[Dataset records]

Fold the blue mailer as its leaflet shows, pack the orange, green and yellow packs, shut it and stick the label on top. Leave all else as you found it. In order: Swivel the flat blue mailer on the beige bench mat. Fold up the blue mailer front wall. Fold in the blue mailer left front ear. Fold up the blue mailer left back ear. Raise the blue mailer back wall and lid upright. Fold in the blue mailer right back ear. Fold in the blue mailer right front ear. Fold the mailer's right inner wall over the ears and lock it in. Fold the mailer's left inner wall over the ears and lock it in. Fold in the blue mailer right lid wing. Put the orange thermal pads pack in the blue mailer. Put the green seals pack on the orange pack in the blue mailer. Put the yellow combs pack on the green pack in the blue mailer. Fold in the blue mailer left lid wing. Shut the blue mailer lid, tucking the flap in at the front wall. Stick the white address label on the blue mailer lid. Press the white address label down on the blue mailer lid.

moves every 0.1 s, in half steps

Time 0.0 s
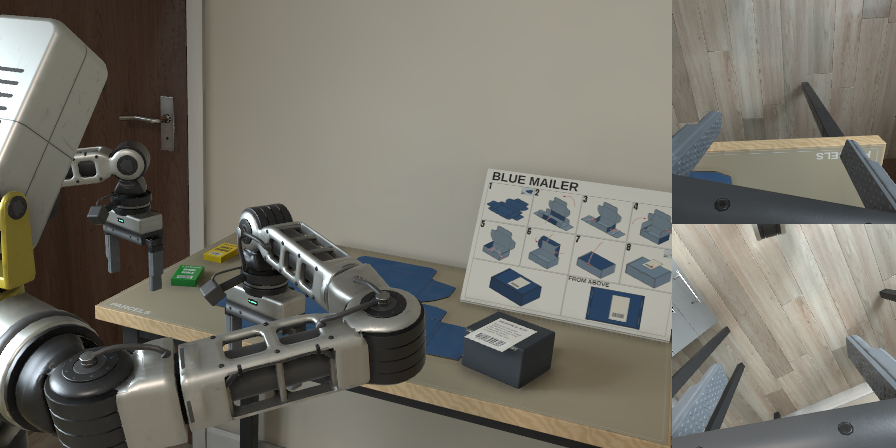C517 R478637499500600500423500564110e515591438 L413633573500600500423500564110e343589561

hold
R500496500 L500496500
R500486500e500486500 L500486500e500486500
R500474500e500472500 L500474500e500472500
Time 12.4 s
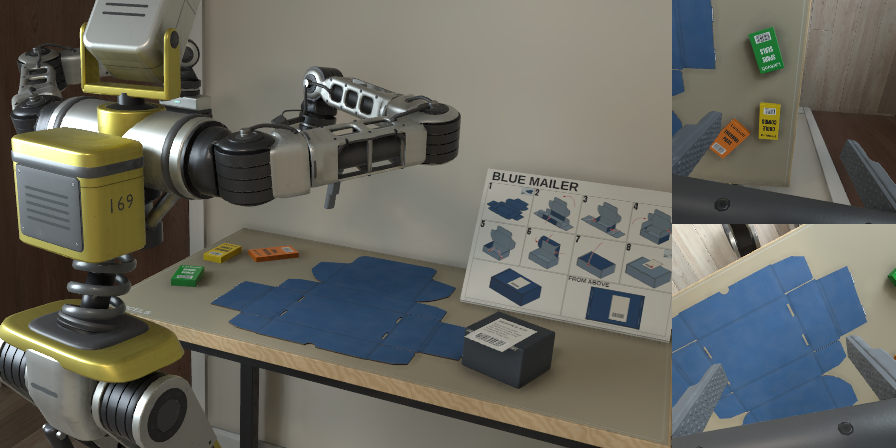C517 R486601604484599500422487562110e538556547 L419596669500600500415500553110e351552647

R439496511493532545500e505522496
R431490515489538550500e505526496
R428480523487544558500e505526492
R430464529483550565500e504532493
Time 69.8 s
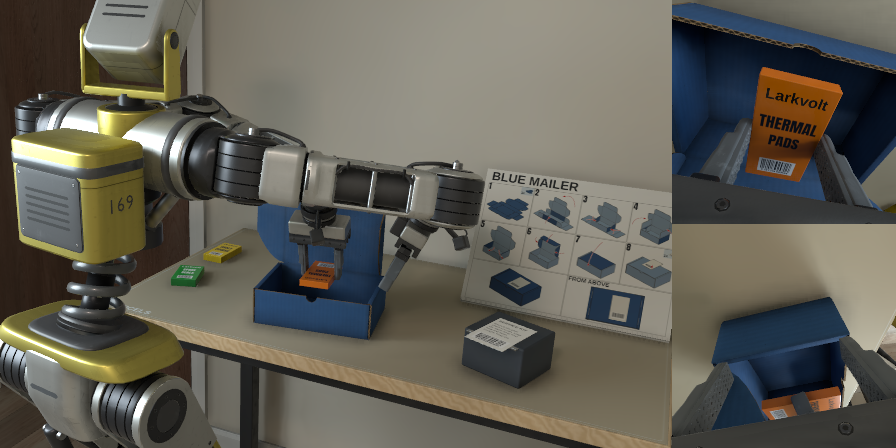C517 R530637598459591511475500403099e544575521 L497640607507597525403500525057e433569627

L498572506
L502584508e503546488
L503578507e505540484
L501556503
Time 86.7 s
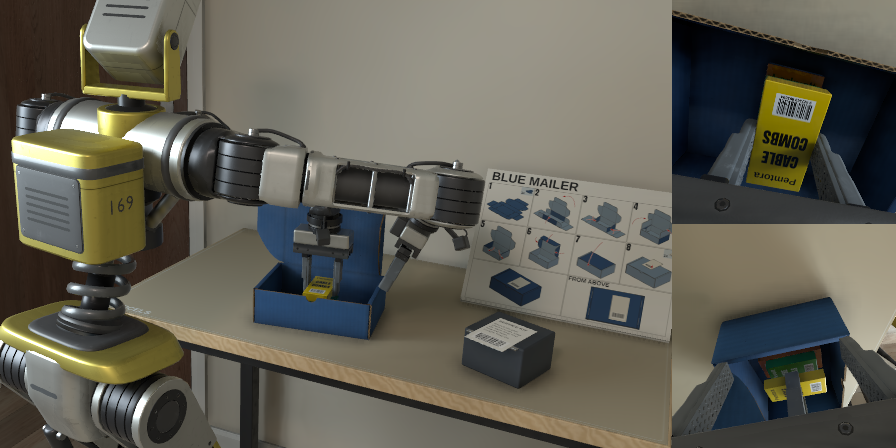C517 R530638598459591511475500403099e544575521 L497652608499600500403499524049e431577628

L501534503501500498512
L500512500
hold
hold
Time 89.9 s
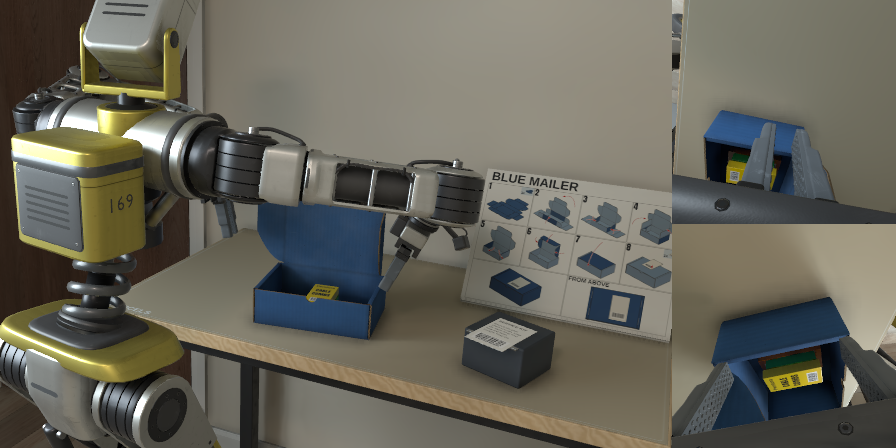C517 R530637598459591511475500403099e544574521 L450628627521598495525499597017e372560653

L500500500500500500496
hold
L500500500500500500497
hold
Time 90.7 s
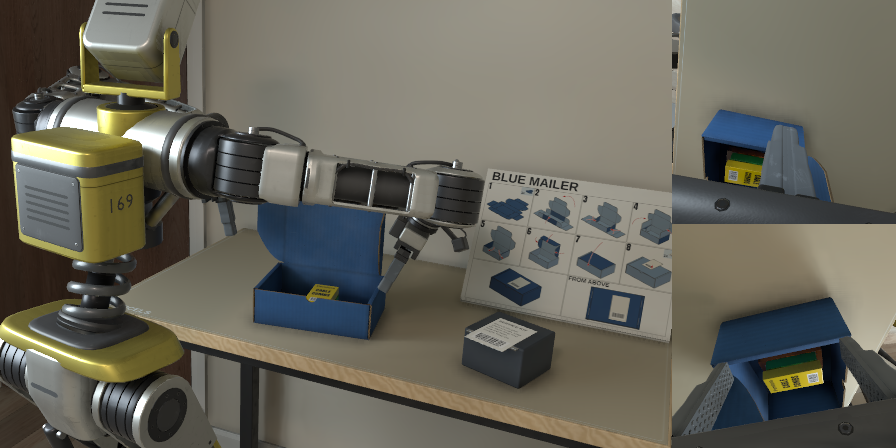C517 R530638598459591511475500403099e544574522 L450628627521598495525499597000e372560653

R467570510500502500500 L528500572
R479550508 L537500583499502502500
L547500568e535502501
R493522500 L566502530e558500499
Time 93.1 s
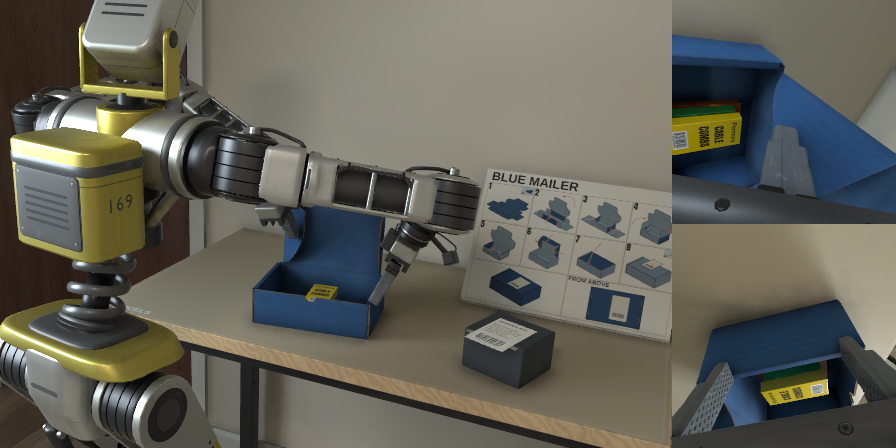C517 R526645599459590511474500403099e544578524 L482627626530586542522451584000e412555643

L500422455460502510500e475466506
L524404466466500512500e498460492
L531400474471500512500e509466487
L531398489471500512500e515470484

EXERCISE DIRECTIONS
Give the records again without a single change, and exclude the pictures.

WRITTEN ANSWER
Fold the blue mailer as its leaflet shows, pack the orange, green and yellow packs, shut it and stick the label on top. Leave all else as you found it. In order: Swivel the flat blue mailer on the beige bench mat. Fold up the blue mailer front wall. Fold in the blue mailer left front ear. Fold up the blue mailer left back ear. Raise the blue mailer back wall and lid upright. Fold in the blue mailer right back ear. Fold in the blue mailer right front ear. Fold the mailer's right inner wall over the ears and lock it in. Fold the mailer's left inner wall over the ears and lock it in. Fold in the blue mailer right lid wing. Put the orange thermal pads pack in the blue mailer. Put the green seals pack on the orange pack in the blue mailer. Put the yellow combs pack on the green pack in the blue mailer. Fold in the blue mailer left lid wing. Shut the blue mailer lid, tucking the flap in at the front wall. Stick the white address label on the blue mailer lid. Press the white address label down on the blue mailer lid.

moves every 0.1 s, in half steps

Time 0.0 s
C517 R478637499500600500423500564110e515591438 L413633573500600500423500564110e343589561

hold
R500496500 L500496500
R500486500e500486500 L500486500e500486500
R500474500e500472500 L500474500e500472500
Time 12.4 s
C517 R486601604484599500422487562110e538556547 L419596669500600500415500553110e351552647

R439496511493532545500e505522496
R431490515489538550500e505526496
R428480523487544558500e505526492
R430464529483550565500e504532493
Time 69.8 s
C517 R530637598459591511475500403099e544575521 L497640607507597525403500525057e433569627

L498572506
L502584508e503546488
L503578507e505540484
L501556503
Time 86.7 s
C517 R530638598459591511475500403099e544575521 L497652608499600500403499524049e431577628

L501534503501500498512
L500512500
hold
hold
Time 89.9 s
C517 R530637598459591511475500403099e544574521 L450628627521598495525499597017e372560653

L500500500500500500496
hold
L500500500500500500497
hold
Time 90.7 s
C517 R530638598459591511475500403099e544574522 L450628627521598495525499597000e372560653

R467570510500502500500 L528500572
R479550508 L537500583499502502500
L547500568e535502501
R493522500 L566502530e558500499
Time 93.1 s
C517 R526645599459590511474500403099e544578524 L482627626530586542522451584000e412555643

L500422455460502510500e475466506
L524404466466500512500e498460492
L531400474471500512500e509466487
L531398489471500512500e515470484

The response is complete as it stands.